Sample benchmark on Windows 11 / 8 GB RAM for a 200 MB process showed:

• Idle CPU: 0.05%
• Active scan CPU: 0.5%
• Detection latency: 3–5 ms post-thread creation
• Memory overhead: ~6 MB per large process (includes export snapshot)

In contrast, PE-sieve lacks real-time thread hooks, resulting in a wider TOCTOU window (0.5–1 s) and higher peak CPU (>2%) (Juneja, 5 Aug 2025).

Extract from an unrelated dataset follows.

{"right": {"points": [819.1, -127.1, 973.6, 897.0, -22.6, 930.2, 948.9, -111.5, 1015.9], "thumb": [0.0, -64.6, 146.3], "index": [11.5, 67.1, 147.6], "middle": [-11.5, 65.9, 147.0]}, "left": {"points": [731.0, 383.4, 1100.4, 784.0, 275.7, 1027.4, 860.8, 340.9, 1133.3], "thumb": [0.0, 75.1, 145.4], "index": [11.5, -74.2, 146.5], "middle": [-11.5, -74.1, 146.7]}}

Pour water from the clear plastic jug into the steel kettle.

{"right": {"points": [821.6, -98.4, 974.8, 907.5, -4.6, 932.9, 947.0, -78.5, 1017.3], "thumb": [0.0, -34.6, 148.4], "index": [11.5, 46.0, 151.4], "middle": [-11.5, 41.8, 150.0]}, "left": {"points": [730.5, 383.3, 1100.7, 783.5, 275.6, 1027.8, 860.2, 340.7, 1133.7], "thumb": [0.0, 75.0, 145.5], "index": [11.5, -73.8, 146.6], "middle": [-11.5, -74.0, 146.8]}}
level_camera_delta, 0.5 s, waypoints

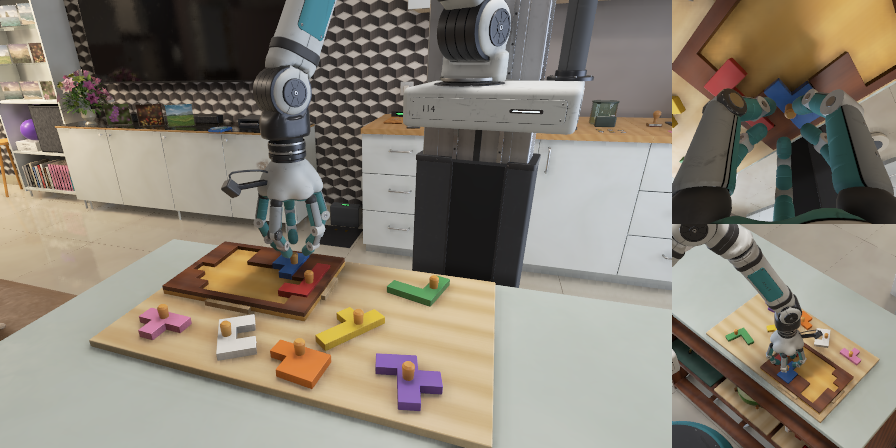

7. Implementation Considerations and Domain-Specific Adaptation

FAC-INT is implemented as a KMDF (Kernel-Mode Driver Framework) driver, leveraging C++ RAII for resource safety, with explicit support for export-based region resolution and robust synchronization via spinlocks and kernel events. The architecture supports bounded resource utilization suitable for gaming environments, and is extensible via IOCTL-driven control pathways. The application of RX-INT methodology to anti-cheat explicitly addresses fileless threats and memory attacks increasingly prevalent in competitive gaming, providing a tangible advantage over user-mode and poll-based detection regimes (Juneja, 5 Aug 2025).